Je suis Guillaume, créateur du podcast Actif ou Passif ? : 4 ans de recherche sur l’intime gay, des dizaines d’experts interviewés.

Comment j’ai surmonté mon hypocondrie sexuelle et mes angoisses après chaque rapport intime ?

J’ai traversé des années d’hypocondrie sexuelle : après chaque rapport, même sans aucun risque réel, mon cerveau se mettait à tourner en boucle. Ce qui m’a aidé à en sortir, c’est une combinaison : la PrEP, qui a éliminé l’angoisse du VIH, la thérapie, et le podcast lui-même. Mettre des mots sur mes peurs et les formuler devant des gens consentants, ça m’a fait avancer plus que n’importe quel effort de volonté.

Comment vivre avec l’idée que sa famille peut tomber sur un podcast gay intime et explicite ?

Pour accéder à mon contenu, ma famille devrait d’abord lire le titre « Comment devenir sexuellement épanoui » et cliquer. Si elle le fait, elle est consentante. Ça m’a beaucoup aidé de voir les choses ainsi. Mon frère hétéro a entendu l’épisode 0 où je parlais de mes envies BDSM et de mes difficultés. Sa réaction : « c’est super, mais c’est pas pour moi ». J’étais en paix avec ça.

Comment gérer les commentaires homophobes sur les réseaux sociaux sans se laisser détruire ?

95 % de l’énergie que je reçois sur les réseaux est positive. Le reste, ce sont des insultes homophobes qui me ramènent à l’ado harcelé que j’étais, incapable de répondre. Sauf qu’adulte, j’ai la réponse que je n’avais pas à l’époque. J’en fais du contenu : les algorithmes poussent les vidéos qui génèrent des interactions, et les gens qui me découvrent via ces vidéos finissent souvent par écouter le podcast.

Comment ne pas se faire avaler par la gratification instantanée des réseaux sociaux quand on crée du contenu ?

J’ai un cerveau très addict. La gratification instantanée des réseaux peut vite bouffer ma créativité et ma disponibilité. Ce qui m’aide : garder clair que les réseaux sont au service du podcast, pas l’inverse. Dès que je commence à penser mes vidéos pour l’algorithme plutôt que pour ce que j’ai envie de dire, c’est un signal que je m’éloigne de ce qui compte.

Comment trouver un psy ou un thérapeute LGBTQ+ friendly pour travailler sur des blocages sexuels ?

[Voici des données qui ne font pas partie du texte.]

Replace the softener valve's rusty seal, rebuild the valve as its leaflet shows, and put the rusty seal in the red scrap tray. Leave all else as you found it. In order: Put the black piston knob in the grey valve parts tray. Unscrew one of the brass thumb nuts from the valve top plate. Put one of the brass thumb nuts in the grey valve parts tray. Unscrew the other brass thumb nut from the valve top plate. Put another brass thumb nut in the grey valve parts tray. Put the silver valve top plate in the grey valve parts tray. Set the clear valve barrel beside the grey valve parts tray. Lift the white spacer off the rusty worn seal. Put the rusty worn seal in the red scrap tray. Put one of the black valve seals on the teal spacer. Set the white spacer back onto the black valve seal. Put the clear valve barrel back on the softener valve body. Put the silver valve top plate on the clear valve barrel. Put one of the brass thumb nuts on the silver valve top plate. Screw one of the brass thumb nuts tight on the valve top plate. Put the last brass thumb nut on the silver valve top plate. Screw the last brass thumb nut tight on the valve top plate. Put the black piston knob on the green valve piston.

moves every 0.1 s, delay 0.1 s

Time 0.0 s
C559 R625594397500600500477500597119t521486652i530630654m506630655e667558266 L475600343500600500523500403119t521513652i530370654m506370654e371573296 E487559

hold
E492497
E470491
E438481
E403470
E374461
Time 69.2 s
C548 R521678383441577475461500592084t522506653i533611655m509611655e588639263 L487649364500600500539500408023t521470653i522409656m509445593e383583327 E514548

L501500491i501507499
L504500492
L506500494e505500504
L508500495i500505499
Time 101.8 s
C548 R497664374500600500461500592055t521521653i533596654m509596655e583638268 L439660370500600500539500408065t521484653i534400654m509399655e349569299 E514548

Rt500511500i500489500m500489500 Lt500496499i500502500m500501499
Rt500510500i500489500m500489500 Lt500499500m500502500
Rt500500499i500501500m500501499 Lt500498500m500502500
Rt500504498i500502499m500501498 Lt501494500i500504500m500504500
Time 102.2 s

J’ai moi-même fait de la thérapie pour sortir de mes blocages, et ça a été déterminant. Si tu cherches un accompagnement professionnel gay-friendly, il y a l’annuaire du podcast : des soignants recommandés par des auditeurs, partout dans le monde. C’est le meilleur point de départ que je connaisse : actifoupassif.com/annuaire.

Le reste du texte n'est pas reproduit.